Hasil Negosiasi Tarif AS–RI Dinilai Menguntungkan 5 Juta Pekerja Manufaktur
Pemerintah Indonesia menilai kesepakatan tarif resiprokal perdagangan antara Indonesia dan Amerika Serikat memberikan dampak positif bagi industri manufaktur nasional, termasuk bagi jutaan tenaga kerja yang bergantung pada sektor tersebut.
Proses negosiasi tarif ini telah memasuki tahap akhir setelah Menteri Koordinator Bidang Perekonomian Airlangga Hartarto bersama Ambassador United States Trade Representative (USTR) Jamieson Greer menyelesaikan pembahasan lanjutan.
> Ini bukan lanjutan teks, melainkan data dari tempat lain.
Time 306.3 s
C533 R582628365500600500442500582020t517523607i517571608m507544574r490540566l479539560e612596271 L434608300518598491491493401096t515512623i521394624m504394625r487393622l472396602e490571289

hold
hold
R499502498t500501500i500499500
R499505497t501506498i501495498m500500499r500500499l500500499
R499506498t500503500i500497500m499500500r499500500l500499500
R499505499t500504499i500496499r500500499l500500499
Salah satu poin penting dalam kesepakatan tersebut adalah persetujuan pemerintah Amerika Serikat untuk mengecualikan sejumlah komoditas unggulan ekspor Indonesia dari pengenaan tarif resiprokal. Sebelumnya, tarif tersebut disepakati sebesar 19 persen per 22 Juli 2025, turun signifikan dari rencana awal sebesar 32 persen.
Kebijakan ini dinilai menjadi angin segar bagi sektor industri dalam negeri, khususnya industri padat karya yang menyerap sekitar 5 juta tenaga kerja. Pemerintah menilai perlindungan terhadap sektor ini memiliki nilai strategis bagi perekonomian nasional.
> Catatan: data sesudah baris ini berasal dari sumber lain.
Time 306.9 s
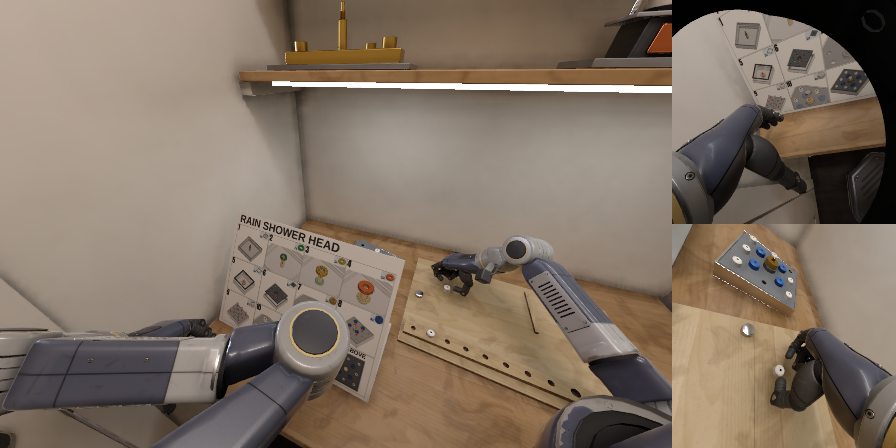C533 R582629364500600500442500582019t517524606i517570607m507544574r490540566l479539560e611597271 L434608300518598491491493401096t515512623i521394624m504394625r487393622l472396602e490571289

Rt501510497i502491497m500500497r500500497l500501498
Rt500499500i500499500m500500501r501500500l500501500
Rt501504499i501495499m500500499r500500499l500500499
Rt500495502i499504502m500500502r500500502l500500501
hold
Adapun komoditas ekspor Indonesia yang memperoleh pengecualian tarif antara lain kelapa sawit, kakao, kopi, dan teh. Di sisi lain, Amerika Serikat mengajukan permintaan akses langsung terhadap komoditas mineral kritis yang dimiliki Indonesia.
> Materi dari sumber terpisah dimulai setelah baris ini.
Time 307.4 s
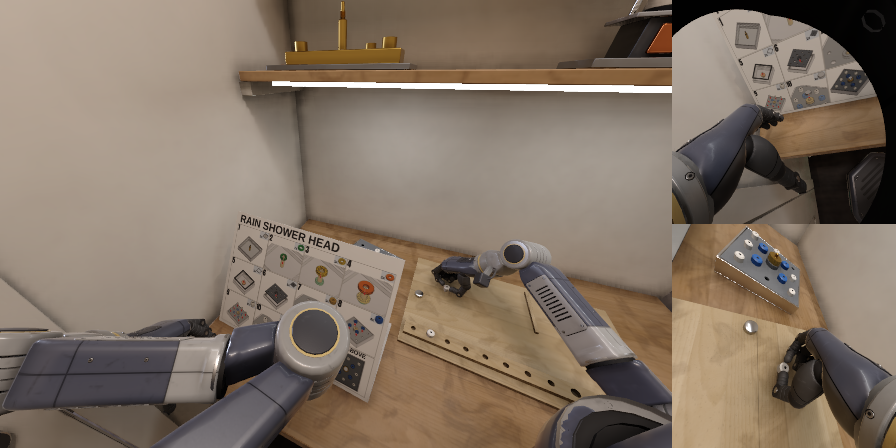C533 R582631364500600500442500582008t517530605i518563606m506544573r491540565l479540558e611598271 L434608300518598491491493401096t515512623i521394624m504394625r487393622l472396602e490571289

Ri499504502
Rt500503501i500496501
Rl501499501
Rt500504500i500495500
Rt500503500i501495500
Airlangga menjelaskan bahwa perjanjian tersebut bersifat komersial dan strategis serta tetap menjaga kepentingan ekonomi kedua negara secara seimbang. Ia juga menegaskan bahwa kesepakatan ini tidak membatasi kebijakan nasional Indonesia di luar ruang lingkup perjanjian.
Rencananya, kesepakatan tarif dagang ini akan ditandatangani secara resmi oleh Presiden Amerika Serikat Donald Trump dan Presiden Republik Indonesia Prabowo Subianto pada akhir Januari 2026. Pemerintah menargetkan seluruh dokumen Agreement on Reciprocal Tariff (ART) dapat diselesaikan dalam rentang waktu 12–19 Januari 2026 agar proses penandatanganan berjalan sesuai jadwal.